No está mal de vez en cuando revisar las opiniones sociales; no solo las que uno mismo elabora desde su individualidad de ser imperfectamente racional; no solo las opiniones sedudas y doctas de los eruditos, que puedan aclararnos matices culturales y lingüísticos que no conocíamos. Sino las que circulan de forma generalizada, ésas que genera nuestro ser social, que asimilamos sin más, optando por una u otra y a veces sufriendo en nuestro corazón porque no podemos responder dialécticamente a ellas. Con toda esta perorata intento reflexionar, simplemente, sobre las opiniones que inspira la Navidad.
Parece que la Navidad, más o menos, la celebramos todos. Sin embargo, las opiniones generales al respecto se dividen, grosso modo, en dos tipos: quienes las odian o denostan y quienes las aman.
Los que están en contra parecen dividirse en dos tendencias: los que se ponen tristes porque sienten más la ausencia de seres queridos, y los que la critican porque sostienen que es una estrategia puramente comercial.

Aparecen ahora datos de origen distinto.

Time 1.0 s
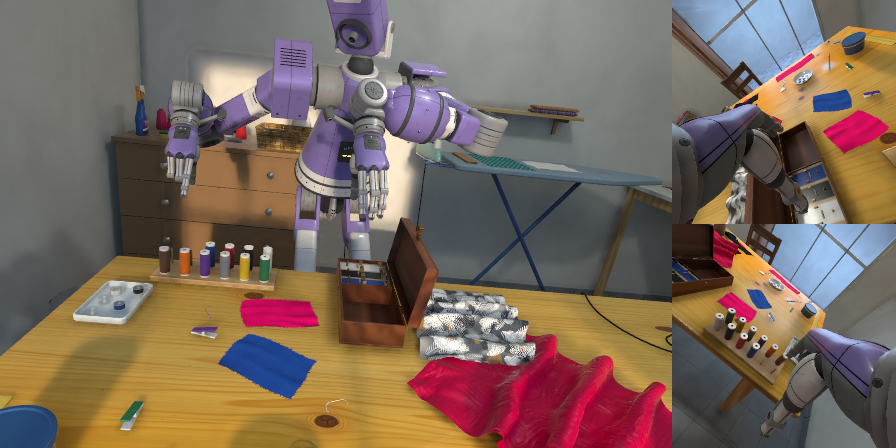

Entre los que la defienden, están los que, sin más y tímidamente, declaran como disculpándose que "a mí me gustan", generalmente con argumentos como "me gusta ver las luces de las calles", o cosas así. Y están también quienes se aferran a su declaración de creyentes, citan la Biblia y creen celebrar realmente el nacimiento de alguien, alguien sin embargo ajeno, al que llaman Dios.
Yo misma me entretengo como una tonta en hacer christmas virtuales, buscando luces, estrellas, imágenes que inspiren belleza, esperanza e ilusión (con más o menos fortuna, desde mi precariedad de aficionada). Consciente de que siento algo, y de que ese algo me gusta, he buscado desde antaño esa justificación racional a mi ilusión, buscando en los símbolos que la humanidad crea: el solsticio de invierno, símbolo de renacer; el Sol invicto, asociado a religiones primitivas, anteriores al Cristianismo... Pero todo eso no me da razón de esa extraña alegría bobalicona a la que llamamos "el espíritu de la Navidad". Creo que detrás de la Navidad hay una actitud emocional. Hay algo más que la celebración de que nace un Dios (o de que nace Dios); se refiere a lo que ese Dios simboliza. Y quizá no sea algo exterior a nosotros, sino simplemente (y no es poco) la certeza interior de que somos capaces de amar. Por alguna razón, el egoísmo y el interés están en sí mismos racionalmente justificados: entendemos la necesidad de preservar la propia subsistencia. Pero es difícil explicar la capacidad de sacrificarse por otros; de necesitar su felicidad para sentir la nuestra. Por eso, quizá, también nos sentimos tristes: porque aflora esa capacidad de amar que acentúa la ausencia de algunos de sus objetivos más valiosos, y no podemos estar seguros de su felicidad ni sentimos que podamos hacer ya nada por ella.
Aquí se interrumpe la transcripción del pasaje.